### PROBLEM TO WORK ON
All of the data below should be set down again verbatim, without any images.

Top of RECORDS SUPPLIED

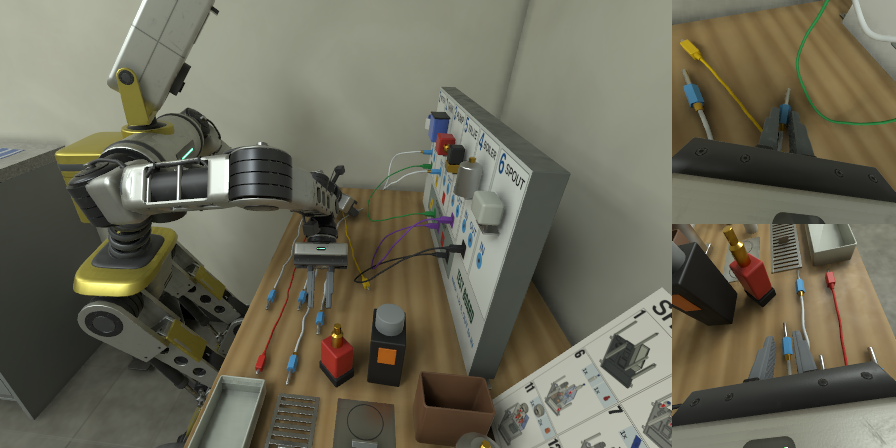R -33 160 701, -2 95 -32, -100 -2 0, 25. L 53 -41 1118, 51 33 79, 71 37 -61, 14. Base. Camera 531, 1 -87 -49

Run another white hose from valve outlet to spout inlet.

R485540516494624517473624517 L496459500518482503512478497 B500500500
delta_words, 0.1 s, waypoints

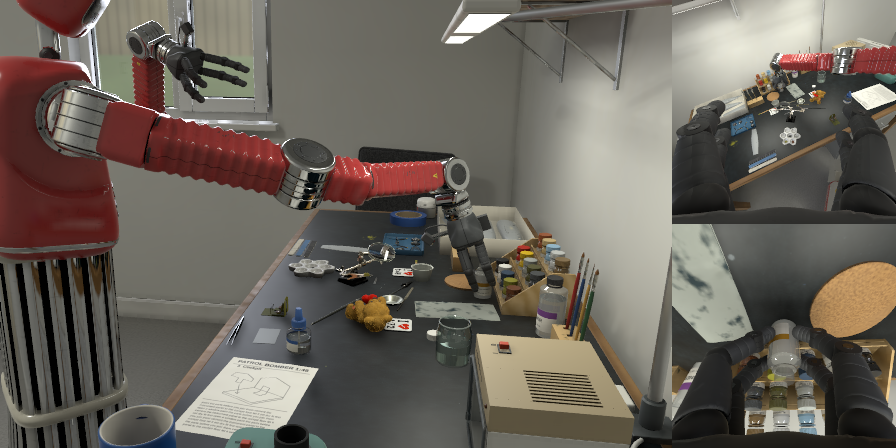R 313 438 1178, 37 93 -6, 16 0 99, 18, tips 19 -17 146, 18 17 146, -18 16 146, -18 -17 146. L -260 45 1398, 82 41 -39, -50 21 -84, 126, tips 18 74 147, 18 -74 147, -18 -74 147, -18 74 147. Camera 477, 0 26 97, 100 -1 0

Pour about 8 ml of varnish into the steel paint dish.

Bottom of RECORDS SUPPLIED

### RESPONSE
R -33 160 701, -2 95 -32, -100 -2 0, 25. L 53 -41 1118, 51 33 79, 71 37 -61, 14. Base. Camera 531, 1 -87 -49

Run another white hose from valve outlet to spout inlet.

R485540516494624517473624517 L496459500518482503512478497 B500500500
delta_words, 0.1 s, waypoints

R 313 438 1178, 37 93 -6, 16 0 99, 18, tips 19 -17 146, 18 17 146, -18 16 146, -18 -17 146. L -260 45 1398, 82 41 -39, -50 21 -84, 126, tips 18 74 147, 18 -74 147, -18 -74 147, -18 74 147. Camera 477, 0 26 97, 100 -1 0

Pour about 8 ml of varnish into the steel paint dish.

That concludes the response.